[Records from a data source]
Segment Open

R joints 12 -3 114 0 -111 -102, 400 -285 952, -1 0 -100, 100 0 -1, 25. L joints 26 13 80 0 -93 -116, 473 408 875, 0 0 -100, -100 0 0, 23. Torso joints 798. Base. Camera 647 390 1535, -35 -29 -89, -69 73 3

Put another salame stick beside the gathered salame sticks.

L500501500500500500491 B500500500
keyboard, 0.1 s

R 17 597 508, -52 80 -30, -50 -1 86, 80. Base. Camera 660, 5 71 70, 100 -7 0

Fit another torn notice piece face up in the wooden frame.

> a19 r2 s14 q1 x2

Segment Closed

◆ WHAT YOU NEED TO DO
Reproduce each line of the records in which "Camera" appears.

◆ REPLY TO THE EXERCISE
R joints 12 -3 114 0 -111 -102, 400 -285 952, -1 0 -100, 100 0 -1, 25. L joints 26 13 80 0 -93 -116, 473 408 875, 0 0 -100, -100 0 0, 23. Torso joints 798. Base. Camera 647 390 1535, -35 -29 -89, -69 73 3
R 17 597 508, -52 80 -30, -50 -1 86, 80. Base. Camera 660, 5 71 70, 100 -7 0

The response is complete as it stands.